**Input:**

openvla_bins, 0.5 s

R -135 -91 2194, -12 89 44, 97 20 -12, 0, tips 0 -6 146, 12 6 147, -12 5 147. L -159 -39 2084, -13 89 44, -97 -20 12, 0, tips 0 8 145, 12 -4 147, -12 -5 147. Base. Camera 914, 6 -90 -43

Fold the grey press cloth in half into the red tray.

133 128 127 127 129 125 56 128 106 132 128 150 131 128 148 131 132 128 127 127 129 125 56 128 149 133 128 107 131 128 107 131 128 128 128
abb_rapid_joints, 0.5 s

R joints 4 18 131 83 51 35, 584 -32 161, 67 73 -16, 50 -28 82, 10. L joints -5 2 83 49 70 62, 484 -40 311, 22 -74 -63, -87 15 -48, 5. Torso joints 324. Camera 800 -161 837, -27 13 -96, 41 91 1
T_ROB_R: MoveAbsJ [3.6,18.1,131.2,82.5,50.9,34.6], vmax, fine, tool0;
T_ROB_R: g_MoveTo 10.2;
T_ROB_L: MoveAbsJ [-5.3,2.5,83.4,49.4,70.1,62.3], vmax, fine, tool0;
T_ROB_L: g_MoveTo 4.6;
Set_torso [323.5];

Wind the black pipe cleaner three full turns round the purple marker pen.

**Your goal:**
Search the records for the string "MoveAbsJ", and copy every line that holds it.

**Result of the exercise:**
T_ROB_R: MoveAbsJ [3.6,18.1,131.2,82.5,50.9,34.6], vmax, fine, tool0;
T_ROB_L: MoveAbsJ [-5.3,2.5,83.4,49.4,70.1,62.3], vmax, fine, tool0;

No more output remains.